Static memory Once data has been written into a static memory cell, the data remains there until it is either altered by over-writing it with new data, or by removing the source of power if the memory is volatile.

Dynamic memory Dynamic memories (DRAM) store data in the form of an electronic charge on the inter-electrode capacitance of a field effect transistor. Because this capacitor is not perfect, the charge gradually leaks away, discharging the capacitor and losing the data. Dynamic memories require additional circuits to restore the charge on the capacitors periodically (every 2—16 ms) in an operation known as memory refreshing. DRAMs are much cheaper than static memories of the same capacity.

 

Memory Hierarchy

The main store that holds the programs in a typical computer ranges from 64 to 4096 Mbytes and has an access time of about 50 ns. Even this memory is sometimes partitioned into a high-speed cache memory and a slower main store. The program that starts the computer running is called the BIOS and is stored in semiconductor read-only memory. Finally, the PC may have one or more hard disks, a CD-ROM drive and a tape transport. If all these devices store data, why do we need so many of them? The ideal memory has the following characteristics.

High speed A memory’s access time should be very low, preferably 1 ns, or less.
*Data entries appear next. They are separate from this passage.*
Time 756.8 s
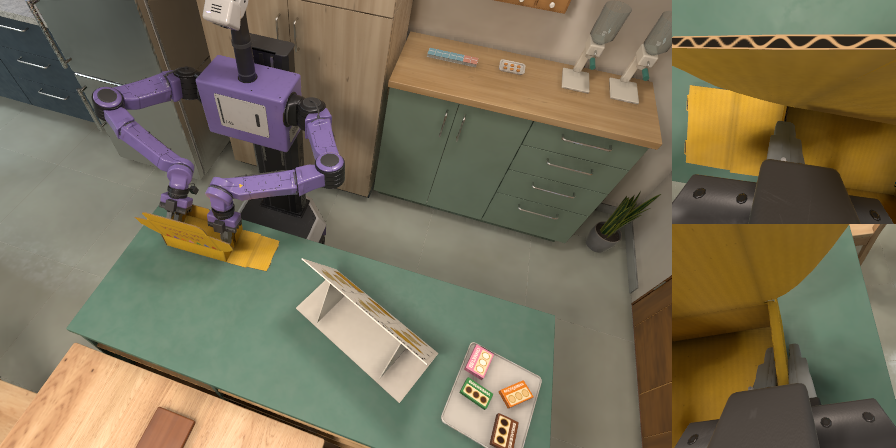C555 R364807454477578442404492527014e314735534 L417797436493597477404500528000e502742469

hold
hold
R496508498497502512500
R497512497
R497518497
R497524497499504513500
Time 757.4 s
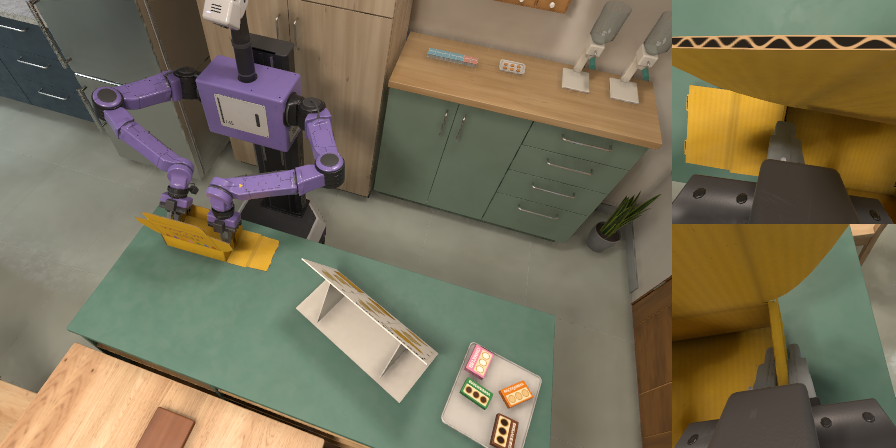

Small size Memory should be physically small. One hundred thousand gigabytes per cubic centimeter would be nice.

Low power consumption The entire memory system should run off a watch battery for 100 years.

Highly robust The memory should not be prone to errors; a logical one should never spontaneously turn into a logical zero or vice versa. It should also be able to work at temperatures of -60oC or at 200oC. (The military are very keen on this aspect of systems design.)
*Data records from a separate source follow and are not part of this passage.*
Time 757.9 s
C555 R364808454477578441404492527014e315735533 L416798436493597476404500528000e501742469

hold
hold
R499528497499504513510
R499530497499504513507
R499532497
Low cost The memory should cost nothing and should ideally be given away free with software.

Memory hierarchy

This illustrates the memory hierarchy found in many computers. Memory devices at the top of the hierarchy are expensive, fast, and have small capacities. Devices at the bottom of the hierarchy are cheap and store vast amount of data, but are abysmally slow. This diagram isn't exact because, for example, the CD ROM has a capacity of 600 Mbytes and (from the standpoint of capacity) should appear above hard disks in this figure.

 

At the tip of the memory hierarchy we have the internal CPU memory. Registers in CPUs have very low access times and are built with the same technology as the CPU itself. They are very expensive (in terms of the silicon resources they take up) limiting the number of internal registers and scratchpad memory within the CPU itself. This is especially true when the CPU is fabricated on a silicon chip, although the number of registers that can be included on a chip has increased dramatically in recent years.
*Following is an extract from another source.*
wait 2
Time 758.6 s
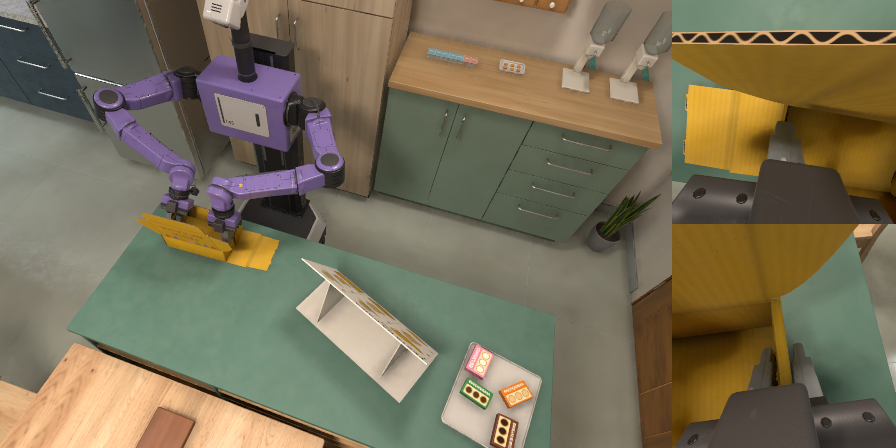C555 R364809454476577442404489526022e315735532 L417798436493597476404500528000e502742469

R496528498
Immediate access store (also called RAM or main store) holds programs and data during their execution and is relatively fast (10 ns?70 ns). Main store is invariably implemented as semiconductor static or dynamic memory. Up to the 1970s ferrite core stores and plated wire memories were found in main stores. Random access magnetic memory systems are now all but obsolete because they are slow, costly, consume relatively high power, and are physically bulky. There are two types of random access memory: cache and main store. Cache memory holds copies of frequently used data.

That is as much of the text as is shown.